Painting a grim picture of the infrastructure space, Hindustan Construction Company has clocked rather tepid fourth-quarter results. While the turnover has been flat, the company managed to garner handsome profit margins. Speaking to Bloomberg TV India , HCC Chairman and Managing Director Ajit Gulabchand says improved efficiency and favourable claims have kept profit margins at about 20 per cent.

Can you take us through Q4 performance and outlook for FY17?

The fourth quarter turnover stands at about ₹1,196 crore, which is more or less flat and marginally better than ₹1,175 crore in the same quarter previous year. The Ebitda margin was about 19.81 per cent, which is giving a net profit of ₹19.1 crore during the quarter. The whole year’s turnover is about ₹4,190 crore, again broadly flat and slightly less. But, the Ebitda margins here again are good at 19.98 per cent giving a net profit of ₹84.9 crore and the profit before taxes of ₹159 crore in FY16. These profitability rates are high not only because of improved operational efficiency, but also due to arbitration claims that are coming in our favour. Since the costs were registered elsewhere in earlier years, it tends to give you a higher margin. The current order book is about ₹18,123 crore. And with the orders in which we are L1 or at the lowest, if they are added once received, the order book will climb to ₹22,000 crore, which is the highest in the last few years. During the year, about ₹5,764 crore of orders were received, which were the best in the last several years. So fundamentally, we are standing now at a position, which I cannot say is robust, but in my opinion, quite well considering the stress that we are in. We have received ₹646 crore worth of new awards in our favour. Awards that are in our favour of about ₹3,041 crore are yet to be paid by the client and which is the main reason for our distress, our high interest burden and the reason we’re not able to pay our banks. Therefore, we had to opt for corporate debt restructuring. In short, under the circumstances, given the atmosphere of still slow growth in terms of infrastructure except the transportation sector, not much is picking up in the country.

What are you attributing this shift to, where the top line is not as impressive but the margins is starting to improve quite significantly?

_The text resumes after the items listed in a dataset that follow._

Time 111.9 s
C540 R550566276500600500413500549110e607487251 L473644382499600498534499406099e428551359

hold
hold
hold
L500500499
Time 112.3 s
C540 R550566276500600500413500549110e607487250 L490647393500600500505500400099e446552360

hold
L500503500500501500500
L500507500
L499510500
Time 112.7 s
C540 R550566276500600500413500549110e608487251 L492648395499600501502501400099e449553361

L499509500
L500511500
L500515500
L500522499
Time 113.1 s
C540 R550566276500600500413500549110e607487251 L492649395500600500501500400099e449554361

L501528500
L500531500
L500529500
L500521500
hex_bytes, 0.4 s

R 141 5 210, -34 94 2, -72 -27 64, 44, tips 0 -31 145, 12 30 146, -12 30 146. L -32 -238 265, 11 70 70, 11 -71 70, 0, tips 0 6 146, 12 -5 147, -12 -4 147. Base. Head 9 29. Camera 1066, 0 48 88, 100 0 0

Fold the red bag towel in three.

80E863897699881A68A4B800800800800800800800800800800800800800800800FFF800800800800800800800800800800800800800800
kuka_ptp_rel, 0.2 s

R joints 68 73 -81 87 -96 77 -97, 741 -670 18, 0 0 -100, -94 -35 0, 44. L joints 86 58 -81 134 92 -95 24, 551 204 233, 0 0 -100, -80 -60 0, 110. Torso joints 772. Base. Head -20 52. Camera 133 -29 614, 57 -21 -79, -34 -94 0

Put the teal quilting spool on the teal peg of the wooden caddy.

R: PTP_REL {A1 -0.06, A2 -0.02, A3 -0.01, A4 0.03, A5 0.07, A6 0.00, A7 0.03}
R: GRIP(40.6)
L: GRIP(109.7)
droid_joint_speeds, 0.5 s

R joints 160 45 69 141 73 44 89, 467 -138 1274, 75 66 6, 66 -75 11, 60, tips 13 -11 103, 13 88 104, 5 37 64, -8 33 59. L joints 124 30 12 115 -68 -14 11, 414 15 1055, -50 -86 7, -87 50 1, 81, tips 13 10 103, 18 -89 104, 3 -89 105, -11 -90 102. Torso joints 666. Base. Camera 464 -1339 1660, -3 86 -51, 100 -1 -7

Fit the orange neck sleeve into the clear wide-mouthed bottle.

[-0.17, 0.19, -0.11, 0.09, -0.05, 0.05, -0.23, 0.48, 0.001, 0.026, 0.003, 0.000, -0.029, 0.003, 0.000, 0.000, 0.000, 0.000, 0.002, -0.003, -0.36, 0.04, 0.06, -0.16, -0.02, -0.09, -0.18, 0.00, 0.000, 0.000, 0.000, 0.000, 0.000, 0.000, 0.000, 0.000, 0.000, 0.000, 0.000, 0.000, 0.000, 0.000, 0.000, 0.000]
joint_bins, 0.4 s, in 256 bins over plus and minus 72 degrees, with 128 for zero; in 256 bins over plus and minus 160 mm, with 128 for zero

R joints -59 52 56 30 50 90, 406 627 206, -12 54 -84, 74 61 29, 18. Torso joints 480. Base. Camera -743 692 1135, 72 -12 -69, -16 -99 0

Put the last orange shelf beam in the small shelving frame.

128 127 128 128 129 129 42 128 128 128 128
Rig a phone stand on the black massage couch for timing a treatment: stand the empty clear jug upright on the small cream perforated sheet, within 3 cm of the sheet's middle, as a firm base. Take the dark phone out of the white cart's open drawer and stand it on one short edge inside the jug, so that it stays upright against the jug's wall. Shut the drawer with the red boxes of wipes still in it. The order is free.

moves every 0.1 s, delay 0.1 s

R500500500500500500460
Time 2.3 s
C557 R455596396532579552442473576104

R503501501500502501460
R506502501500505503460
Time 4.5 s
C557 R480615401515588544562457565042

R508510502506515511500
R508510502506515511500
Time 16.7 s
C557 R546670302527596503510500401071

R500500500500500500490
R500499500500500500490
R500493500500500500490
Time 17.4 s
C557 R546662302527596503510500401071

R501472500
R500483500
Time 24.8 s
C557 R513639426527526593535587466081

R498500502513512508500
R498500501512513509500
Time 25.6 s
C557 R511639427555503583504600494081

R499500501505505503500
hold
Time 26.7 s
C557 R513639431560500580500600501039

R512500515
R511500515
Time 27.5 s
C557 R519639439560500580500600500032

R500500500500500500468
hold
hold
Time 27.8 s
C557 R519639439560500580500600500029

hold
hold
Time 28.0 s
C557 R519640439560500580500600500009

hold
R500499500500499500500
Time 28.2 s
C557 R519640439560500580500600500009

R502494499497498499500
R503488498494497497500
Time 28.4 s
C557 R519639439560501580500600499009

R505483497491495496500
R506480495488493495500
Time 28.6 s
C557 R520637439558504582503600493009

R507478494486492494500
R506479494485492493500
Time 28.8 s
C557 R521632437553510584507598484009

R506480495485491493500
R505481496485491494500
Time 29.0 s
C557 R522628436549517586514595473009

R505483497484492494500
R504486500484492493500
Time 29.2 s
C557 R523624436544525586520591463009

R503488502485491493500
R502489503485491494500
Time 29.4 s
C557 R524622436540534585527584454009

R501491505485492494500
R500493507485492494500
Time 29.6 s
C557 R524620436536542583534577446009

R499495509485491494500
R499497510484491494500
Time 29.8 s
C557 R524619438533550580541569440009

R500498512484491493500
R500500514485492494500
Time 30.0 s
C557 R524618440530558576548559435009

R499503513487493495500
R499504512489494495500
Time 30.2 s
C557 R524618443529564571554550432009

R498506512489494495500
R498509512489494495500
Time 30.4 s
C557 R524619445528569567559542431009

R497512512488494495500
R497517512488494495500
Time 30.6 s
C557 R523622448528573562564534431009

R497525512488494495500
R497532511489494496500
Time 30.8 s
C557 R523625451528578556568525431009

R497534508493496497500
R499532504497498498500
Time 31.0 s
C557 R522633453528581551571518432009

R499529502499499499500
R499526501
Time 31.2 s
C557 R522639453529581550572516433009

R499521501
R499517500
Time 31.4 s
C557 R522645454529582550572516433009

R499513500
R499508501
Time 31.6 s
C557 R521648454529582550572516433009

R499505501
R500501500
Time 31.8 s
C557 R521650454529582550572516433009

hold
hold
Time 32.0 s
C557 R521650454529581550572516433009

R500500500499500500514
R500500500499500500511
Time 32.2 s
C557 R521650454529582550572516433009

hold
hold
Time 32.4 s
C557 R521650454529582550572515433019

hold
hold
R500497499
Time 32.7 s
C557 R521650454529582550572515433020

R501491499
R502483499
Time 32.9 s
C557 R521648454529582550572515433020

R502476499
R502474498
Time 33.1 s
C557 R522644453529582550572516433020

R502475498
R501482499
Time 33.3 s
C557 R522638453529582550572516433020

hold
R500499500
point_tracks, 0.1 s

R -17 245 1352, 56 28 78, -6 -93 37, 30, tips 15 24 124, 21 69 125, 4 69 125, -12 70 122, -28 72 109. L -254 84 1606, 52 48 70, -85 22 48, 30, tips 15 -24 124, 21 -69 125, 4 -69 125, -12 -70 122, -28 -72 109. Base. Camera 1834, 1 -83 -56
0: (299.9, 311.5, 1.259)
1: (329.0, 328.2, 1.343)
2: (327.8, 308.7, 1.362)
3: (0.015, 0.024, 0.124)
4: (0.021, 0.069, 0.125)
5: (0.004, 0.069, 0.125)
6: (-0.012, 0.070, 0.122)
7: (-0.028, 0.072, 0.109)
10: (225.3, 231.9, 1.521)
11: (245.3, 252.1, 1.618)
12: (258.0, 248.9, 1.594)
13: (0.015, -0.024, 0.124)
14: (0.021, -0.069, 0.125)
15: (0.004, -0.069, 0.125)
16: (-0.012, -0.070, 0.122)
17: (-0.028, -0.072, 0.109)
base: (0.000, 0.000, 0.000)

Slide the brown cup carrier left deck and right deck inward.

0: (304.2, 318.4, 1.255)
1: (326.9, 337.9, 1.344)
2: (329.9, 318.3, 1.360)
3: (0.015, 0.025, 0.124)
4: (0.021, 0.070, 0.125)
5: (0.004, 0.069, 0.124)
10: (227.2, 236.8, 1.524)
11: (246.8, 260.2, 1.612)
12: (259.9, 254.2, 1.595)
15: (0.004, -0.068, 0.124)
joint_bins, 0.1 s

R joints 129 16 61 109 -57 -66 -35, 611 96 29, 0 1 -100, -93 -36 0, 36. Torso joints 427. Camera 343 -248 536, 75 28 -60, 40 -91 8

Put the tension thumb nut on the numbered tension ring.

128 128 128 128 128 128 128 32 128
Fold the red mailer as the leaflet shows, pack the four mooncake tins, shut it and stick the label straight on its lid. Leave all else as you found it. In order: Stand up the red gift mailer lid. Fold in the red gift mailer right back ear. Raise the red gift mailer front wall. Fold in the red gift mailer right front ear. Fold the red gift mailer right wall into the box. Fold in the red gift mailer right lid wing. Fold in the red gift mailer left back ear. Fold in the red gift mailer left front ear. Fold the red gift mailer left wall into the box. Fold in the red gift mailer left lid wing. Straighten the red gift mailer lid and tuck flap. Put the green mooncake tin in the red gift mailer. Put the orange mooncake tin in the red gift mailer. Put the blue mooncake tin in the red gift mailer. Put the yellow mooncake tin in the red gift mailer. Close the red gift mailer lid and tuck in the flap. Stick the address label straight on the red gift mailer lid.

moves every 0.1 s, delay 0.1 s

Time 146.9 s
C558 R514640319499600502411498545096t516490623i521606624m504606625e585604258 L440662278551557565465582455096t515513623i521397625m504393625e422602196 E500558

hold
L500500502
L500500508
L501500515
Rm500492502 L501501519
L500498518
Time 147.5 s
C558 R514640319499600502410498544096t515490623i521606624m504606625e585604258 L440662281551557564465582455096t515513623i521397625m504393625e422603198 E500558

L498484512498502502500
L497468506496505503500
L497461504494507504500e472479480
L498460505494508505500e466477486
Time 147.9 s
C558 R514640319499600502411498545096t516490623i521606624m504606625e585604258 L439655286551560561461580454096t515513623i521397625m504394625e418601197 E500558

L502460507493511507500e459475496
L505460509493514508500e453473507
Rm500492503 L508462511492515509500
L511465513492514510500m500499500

Because of the claims whose costs were booked earlier, we tend to get it increased in the rate of the margin. And that would continue as long as claims come. As long as we get more claims, which we hope we will, we get paid. Our problem is the payment. So we can pare off the debt and then we become profitable. As the turnover rises with more orders coming in or more tenders coming in, then the percentage of interest cost of the total revenue comes down considerably. So this is what we are aiming for —getting more claims back and increasing our turnover so that we can lower the interest rate, giving us more margins to repay the debt.

Can you share the details of the arbitration?

About ₹11,000 crore is in arbitration, of which ₹3,500-3,600 crore is awarded to us and of which ₹300-400 crore has been paid to us. The rest is still to be paid.

What is the debt at this point?

The standalone debt is about ₹4,900 crore. The consolidated debt of all the companies is approximately ₹11,000 crore.